ImmuneMetTx

Immune checkpoint inhibitors (CPIs), which have revolutionised the treatment of metastatic NSCLC and other tumour types, increase the anti- tumour immune response through T-cell activation. However, clinical experience has revealed that more than 50% of patients present with intrinsic or develop acquired treatment resistance to immune therapies. It is unclear whether immunoediting, a set of processes that cause selection for cancer cells resilient to immune attacks, play an essential role in CPI resistance. To properly study immunoediting through cancer progression, it is essential to reconstruct the evolutionary history of cancer cell-intrinsic immunoediting processes - for example through loss of HLA alleles-, and the roles played by the tumour microenvironment in mediating immune selection pressures. To do that, comprehensive sampling and characterisation of a clinical cohort of primary tumours and the corresponding metastases are needed.
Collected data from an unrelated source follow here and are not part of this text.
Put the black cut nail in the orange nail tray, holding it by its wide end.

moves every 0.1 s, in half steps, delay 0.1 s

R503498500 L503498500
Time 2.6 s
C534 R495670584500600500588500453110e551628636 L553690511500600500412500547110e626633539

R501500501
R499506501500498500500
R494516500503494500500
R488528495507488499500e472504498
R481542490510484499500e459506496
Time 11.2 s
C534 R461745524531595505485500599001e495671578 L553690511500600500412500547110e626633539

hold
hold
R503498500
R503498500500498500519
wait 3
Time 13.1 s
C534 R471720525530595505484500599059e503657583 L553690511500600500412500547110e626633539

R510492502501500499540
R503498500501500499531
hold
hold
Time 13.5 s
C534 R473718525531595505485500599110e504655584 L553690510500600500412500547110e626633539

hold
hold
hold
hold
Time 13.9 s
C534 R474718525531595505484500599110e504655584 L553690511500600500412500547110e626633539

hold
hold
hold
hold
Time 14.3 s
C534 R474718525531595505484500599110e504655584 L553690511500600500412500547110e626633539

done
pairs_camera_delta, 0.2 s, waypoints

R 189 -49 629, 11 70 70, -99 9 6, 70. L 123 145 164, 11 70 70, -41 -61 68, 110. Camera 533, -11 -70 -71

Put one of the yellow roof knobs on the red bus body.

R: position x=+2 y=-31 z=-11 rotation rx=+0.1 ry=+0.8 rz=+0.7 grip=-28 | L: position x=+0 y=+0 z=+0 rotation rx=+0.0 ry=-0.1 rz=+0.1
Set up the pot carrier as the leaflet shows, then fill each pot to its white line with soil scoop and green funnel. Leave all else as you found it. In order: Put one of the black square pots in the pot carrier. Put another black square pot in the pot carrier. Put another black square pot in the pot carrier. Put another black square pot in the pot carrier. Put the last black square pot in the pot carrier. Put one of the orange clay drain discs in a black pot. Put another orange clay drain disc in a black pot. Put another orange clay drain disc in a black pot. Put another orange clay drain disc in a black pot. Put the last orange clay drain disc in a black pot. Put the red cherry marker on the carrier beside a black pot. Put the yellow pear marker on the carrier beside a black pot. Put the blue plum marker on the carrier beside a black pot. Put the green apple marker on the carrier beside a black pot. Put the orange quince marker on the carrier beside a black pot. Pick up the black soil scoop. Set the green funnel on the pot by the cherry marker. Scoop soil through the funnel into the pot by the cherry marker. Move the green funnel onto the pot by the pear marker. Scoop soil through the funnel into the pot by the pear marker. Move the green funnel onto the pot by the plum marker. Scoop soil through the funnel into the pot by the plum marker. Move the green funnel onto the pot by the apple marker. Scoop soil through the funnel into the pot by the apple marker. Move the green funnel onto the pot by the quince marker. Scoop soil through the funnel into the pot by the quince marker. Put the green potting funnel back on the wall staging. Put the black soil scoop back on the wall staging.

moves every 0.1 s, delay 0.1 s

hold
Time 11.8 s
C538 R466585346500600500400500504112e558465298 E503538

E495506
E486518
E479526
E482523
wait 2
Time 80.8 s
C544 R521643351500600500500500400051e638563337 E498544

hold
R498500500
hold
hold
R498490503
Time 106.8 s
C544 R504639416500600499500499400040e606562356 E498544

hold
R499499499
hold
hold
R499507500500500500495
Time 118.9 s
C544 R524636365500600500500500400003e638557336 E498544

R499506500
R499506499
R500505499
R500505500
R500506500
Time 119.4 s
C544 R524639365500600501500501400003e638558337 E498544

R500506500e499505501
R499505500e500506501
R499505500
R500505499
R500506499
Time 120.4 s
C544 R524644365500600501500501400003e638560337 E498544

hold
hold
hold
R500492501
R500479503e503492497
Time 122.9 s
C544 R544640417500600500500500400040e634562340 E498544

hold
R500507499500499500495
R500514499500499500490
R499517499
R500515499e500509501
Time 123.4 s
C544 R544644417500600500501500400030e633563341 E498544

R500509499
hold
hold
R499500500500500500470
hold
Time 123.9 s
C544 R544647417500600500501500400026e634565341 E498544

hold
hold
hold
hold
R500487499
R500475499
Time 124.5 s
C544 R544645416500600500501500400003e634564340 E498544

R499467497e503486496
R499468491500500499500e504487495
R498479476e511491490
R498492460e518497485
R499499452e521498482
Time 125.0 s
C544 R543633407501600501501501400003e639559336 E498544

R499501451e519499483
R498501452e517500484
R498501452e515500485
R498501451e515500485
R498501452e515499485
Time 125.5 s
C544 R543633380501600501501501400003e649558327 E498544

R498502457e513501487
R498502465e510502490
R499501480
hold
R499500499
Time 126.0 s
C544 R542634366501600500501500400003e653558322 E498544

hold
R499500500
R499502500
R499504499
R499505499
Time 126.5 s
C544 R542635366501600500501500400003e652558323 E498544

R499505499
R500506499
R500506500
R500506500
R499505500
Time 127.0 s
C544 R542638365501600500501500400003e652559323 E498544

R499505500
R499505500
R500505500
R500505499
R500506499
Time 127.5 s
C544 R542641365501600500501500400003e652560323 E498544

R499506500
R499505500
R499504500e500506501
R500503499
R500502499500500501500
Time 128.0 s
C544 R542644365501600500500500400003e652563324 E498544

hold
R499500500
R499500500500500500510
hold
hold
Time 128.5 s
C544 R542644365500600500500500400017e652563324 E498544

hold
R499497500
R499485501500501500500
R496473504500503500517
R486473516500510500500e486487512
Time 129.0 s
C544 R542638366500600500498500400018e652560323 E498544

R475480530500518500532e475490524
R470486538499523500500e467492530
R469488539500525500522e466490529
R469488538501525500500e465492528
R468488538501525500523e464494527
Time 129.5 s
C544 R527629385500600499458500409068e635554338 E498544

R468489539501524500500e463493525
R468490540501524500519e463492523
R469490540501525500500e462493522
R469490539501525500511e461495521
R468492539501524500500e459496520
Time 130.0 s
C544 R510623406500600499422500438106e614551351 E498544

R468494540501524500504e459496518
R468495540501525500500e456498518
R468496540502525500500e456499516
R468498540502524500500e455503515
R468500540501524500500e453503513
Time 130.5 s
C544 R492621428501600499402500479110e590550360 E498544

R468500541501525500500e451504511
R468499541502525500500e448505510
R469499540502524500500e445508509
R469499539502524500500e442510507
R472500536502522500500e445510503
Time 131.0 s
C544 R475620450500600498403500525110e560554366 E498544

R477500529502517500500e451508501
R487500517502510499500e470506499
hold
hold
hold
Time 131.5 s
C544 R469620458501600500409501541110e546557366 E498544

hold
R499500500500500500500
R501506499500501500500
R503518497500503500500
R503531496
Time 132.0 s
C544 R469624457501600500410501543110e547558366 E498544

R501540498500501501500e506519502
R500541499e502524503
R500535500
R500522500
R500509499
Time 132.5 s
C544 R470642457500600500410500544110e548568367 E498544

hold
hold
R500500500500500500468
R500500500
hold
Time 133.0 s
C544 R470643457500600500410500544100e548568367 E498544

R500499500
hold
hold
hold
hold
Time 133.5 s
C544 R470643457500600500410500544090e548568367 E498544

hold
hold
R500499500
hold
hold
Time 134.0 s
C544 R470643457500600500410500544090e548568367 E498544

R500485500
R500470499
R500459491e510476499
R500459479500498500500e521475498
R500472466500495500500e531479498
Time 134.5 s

Such datasets are scarce and where available, include data from only a few individuals
In this project, I aim to quantify mechanisms of immunoediting in longitudinal multi-region samples collected at the time of surgery, relapse, and autopsy to answer fundamental questions about how the immune system shapes cancer evolution and the role of immunoediting in CPI failure. This analysis will be made possible by the TRACERx, PEACE studies and the DARWIN II clinical trial, managed by the host lab. I will integrate different data, including 500X whole-exome sequencing, Imaging Mass Cytometry, evolutionary reconstruction and detailed clinical annotation, to do an unprecedented analysis of the spatial and temporal heterogeneity of immunoediting mechanisms, and how they relate to features of the cancer genome, transcriptome, tumour microenvironment and CPI responses.